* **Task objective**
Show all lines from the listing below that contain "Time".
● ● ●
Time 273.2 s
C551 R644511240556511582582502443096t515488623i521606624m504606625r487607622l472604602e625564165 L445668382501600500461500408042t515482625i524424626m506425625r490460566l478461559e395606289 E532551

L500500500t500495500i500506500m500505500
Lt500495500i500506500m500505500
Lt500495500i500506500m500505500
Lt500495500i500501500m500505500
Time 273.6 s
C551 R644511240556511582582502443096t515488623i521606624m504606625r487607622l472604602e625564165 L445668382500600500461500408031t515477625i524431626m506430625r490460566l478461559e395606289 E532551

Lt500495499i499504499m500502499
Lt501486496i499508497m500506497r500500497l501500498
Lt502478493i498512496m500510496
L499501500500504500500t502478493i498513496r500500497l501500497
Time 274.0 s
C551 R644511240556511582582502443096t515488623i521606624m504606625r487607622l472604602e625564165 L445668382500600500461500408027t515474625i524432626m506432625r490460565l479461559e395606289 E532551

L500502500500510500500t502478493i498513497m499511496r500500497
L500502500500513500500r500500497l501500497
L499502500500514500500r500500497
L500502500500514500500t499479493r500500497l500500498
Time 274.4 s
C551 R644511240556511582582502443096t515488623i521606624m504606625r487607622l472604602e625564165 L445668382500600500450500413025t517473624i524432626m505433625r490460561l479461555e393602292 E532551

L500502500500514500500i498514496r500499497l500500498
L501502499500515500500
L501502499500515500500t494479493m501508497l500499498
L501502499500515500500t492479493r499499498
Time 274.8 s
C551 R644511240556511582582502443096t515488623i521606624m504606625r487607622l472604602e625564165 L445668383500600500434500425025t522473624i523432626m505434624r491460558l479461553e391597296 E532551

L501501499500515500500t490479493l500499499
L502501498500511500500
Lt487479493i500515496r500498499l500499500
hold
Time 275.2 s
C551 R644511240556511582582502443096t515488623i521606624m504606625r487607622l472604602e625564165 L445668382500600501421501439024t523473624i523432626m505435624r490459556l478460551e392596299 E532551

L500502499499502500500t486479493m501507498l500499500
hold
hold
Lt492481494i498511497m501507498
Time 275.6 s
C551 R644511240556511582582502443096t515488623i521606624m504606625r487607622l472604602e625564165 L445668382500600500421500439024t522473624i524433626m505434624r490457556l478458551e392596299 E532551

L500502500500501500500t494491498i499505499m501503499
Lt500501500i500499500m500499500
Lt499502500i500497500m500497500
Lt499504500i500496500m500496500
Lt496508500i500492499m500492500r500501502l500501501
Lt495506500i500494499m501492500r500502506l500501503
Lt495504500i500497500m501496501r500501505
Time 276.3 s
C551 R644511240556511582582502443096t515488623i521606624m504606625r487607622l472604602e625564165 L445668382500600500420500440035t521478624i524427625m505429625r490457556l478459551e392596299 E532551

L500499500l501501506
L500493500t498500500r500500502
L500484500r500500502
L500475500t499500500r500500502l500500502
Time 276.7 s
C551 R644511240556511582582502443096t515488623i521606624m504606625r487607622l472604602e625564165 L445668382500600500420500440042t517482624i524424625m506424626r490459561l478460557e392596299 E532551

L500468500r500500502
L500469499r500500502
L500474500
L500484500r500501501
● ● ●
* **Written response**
Time 273.2 s
Time 273.6 s
Time 274.0 s
Time 274.4 s
Time 274.8 s
Time 275.2 s
Time 275.6 s
Time 276.3 s
Time 276.7 s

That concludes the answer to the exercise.